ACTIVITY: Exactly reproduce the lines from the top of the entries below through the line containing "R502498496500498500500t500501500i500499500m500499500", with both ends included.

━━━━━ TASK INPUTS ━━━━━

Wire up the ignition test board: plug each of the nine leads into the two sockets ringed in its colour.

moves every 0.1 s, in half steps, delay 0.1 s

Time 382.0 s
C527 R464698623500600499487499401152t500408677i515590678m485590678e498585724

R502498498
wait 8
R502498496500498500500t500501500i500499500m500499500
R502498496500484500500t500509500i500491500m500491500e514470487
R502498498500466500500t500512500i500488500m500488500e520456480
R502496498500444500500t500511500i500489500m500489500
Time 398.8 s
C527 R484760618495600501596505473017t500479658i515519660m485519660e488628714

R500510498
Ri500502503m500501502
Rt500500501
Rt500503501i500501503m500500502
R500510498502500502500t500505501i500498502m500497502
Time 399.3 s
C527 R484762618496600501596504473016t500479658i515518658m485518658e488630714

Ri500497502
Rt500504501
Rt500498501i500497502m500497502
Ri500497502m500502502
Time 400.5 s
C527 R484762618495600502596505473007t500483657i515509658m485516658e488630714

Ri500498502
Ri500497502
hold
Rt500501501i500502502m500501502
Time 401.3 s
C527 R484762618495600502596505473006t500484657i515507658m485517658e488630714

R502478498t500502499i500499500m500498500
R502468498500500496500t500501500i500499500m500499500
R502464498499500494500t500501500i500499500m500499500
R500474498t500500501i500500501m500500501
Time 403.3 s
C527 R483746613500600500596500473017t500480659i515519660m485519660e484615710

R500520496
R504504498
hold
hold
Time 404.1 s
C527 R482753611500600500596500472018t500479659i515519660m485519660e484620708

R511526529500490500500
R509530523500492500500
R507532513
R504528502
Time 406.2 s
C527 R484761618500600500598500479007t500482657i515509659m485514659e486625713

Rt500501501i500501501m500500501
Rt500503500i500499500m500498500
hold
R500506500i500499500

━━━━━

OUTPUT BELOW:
Wire up the ignition test board: plug each of the nine leads into the two sockets ringed in its colour.

moves every 0.1 s, in half steps, delay 0.1 s

Time 382.0 s
C527 R464698623500600499487499401152t500408677i515590678m485590678e498585724

R502498498
wait 8
R502498496500498500500t500501500i500499500m500499500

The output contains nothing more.